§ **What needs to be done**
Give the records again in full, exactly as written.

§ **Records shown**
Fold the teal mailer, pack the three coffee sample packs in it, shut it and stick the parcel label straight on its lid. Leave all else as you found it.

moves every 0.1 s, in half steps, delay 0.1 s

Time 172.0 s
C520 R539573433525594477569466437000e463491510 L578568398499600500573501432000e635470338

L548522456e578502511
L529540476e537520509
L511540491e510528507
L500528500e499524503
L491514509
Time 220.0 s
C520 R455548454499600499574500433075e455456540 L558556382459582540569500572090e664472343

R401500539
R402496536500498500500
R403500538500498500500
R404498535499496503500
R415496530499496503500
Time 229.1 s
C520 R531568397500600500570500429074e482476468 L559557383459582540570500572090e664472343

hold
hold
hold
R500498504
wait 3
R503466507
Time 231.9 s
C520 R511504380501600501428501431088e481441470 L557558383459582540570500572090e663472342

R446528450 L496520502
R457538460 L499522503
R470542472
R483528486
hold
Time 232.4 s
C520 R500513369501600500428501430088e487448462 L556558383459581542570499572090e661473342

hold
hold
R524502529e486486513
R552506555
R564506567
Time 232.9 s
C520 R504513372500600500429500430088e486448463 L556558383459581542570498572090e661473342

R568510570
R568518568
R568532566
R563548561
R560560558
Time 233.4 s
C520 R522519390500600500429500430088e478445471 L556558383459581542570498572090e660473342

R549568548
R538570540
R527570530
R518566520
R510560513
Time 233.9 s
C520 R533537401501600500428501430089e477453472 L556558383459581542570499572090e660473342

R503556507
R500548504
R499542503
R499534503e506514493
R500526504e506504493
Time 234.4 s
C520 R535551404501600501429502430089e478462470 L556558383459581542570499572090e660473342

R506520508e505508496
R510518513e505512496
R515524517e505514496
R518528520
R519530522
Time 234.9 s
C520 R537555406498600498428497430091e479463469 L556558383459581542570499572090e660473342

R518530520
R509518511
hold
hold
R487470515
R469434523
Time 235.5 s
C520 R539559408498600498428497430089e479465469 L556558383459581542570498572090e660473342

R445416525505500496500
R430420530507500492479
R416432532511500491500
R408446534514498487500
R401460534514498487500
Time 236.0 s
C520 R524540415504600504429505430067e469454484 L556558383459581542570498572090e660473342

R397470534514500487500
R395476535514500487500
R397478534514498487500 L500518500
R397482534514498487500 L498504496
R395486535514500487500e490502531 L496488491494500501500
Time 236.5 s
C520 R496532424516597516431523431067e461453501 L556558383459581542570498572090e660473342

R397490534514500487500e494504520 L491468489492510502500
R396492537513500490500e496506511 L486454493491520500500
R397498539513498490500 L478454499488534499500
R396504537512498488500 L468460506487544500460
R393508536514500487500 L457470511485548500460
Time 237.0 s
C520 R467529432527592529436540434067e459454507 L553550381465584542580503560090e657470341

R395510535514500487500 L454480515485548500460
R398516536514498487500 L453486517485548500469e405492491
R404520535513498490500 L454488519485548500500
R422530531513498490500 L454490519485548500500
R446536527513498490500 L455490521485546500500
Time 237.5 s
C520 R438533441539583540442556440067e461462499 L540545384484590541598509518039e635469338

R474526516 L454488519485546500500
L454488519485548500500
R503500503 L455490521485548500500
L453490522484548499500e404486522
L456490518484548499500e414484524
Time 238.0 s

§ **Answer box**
Fold the teal mailer, pack the three coffee sample packs in it, shut it and stick the parcel label straight on its lid. Leave all else as you found it.

moves every 0.1 s, in half steps, delay 0.1 s

Time 172.0 s
C520 R539573433525594477569466437000e463491510 L578568398499600500573501432000e635470338

L548522456e578502511
L529540476e537520509
L511540491e510528507
L500528500e499524503
L491514509
Time 220.0 s
C520 R455548454499600499574500433075e455456540 L558556382459582540569500572090e664472343

R401500539
R402496536500498500500
R403500538500498500500
R404498535499496503500
R415496530499496503500
Time 229.1 s
C520 R531568397500600500570500429074e482476468 L559557383459582540570500572090e664472343

hold
hold
hold
R500498504
wait 3
R503466507
Time 231.9 s
C520 R511504380501600501428501431088e481441470 L557558383459582540570500572090e663472342

R446528450 L496520502
R457538460 L499522503
R470542472
R483528486
hold
Time 232.4 s
C520 R500513369501600500428501430088e487448462 L556558383459581542570499572090e661473342

hold
hold
R524502529e486486513
R552506555
R564506567
Time 232.9 s
C520 R504513372500600500429500430088e486448463 L556558383459581542570498572090e661473342

R568510570
R568518568
R568532566
R563548561
R560560558
Time 233.4 s
C520 R522519390500600500429500430088e478445471 L556558383459581542570498572090e660473342

R549568548
R538570540
R527570530
R518566520
R510560513
Time 233.9 s
C520 R533537401501600500428501430089e477453472 L556558383459581542570499572090e660473342

R503556507
R500548504
R499542503
R499534503e506514493
R500526504e506504493
Time 234.4 s
C520 R535551404501600501429502430089e478462470 L556558383459581542570499572090e660473342

R506520508e505508496
R510518513e505512496
R515524517e505514496
R518528520
R519530522
Time 234.9 s
C520 R537555406498600498428497430091e479463469 L556558383459581542570499572090e660473342

R518530520
R509518511
hold
hold
R487470515
R469434523
Time 235.5 s
C520 R539559408498600498428497430089e479465469 L556558383459581542570498572090e660473342

R445416525505500496500
R430420530507500492479
R416432532511500491500
R408446534514498487500
R401460534514498487500
Time 236.0 s
C520 R524540415504600504429505430067e469454484 L556558383459581542570498572090e660473342

R397470534514500487500
R395476535514500487500
R397478534514498487500 L500518500
R397482534514498487500 L498504496
R395486535514500487500e490502531 L496488491494500501500
Time 236.5 s
C520 R496532424516597516431523431067e461453501 L556558383459581542570498572090e660473342

R397490534514500487500e494504520 L491468489492510502500
R396492537513500490500e496506511 L486454493491520500500
R397498539513498490500 L478454499488534499500
R396504537512498488500 L468460506487544500460
R393508536514500487500 L457470511485548500460
Time 237.0 s
C520 R467529432527592529436540434067e459454507 L553550381465584542580503560090e657470341

R395510535514500487500 L454480515485548500460
R398516536514498487500 L453486517485548500469e405492491
R404520535513498490500 L454488519485548500500
R422530531513498490500 L454490519485548500500
R446536527513498490500 L455490521485546500500
Time 237.5 s
C520 R438533441539583540442556440067e461462499 L540545384484590541598509518039e635469338

R474526516 L454488519485546500500
L454488519485548500500
R503500503 L455490521485548500500
L453490522484548499500e404486522
L456490518484548499500e414484524
Time 238.0 s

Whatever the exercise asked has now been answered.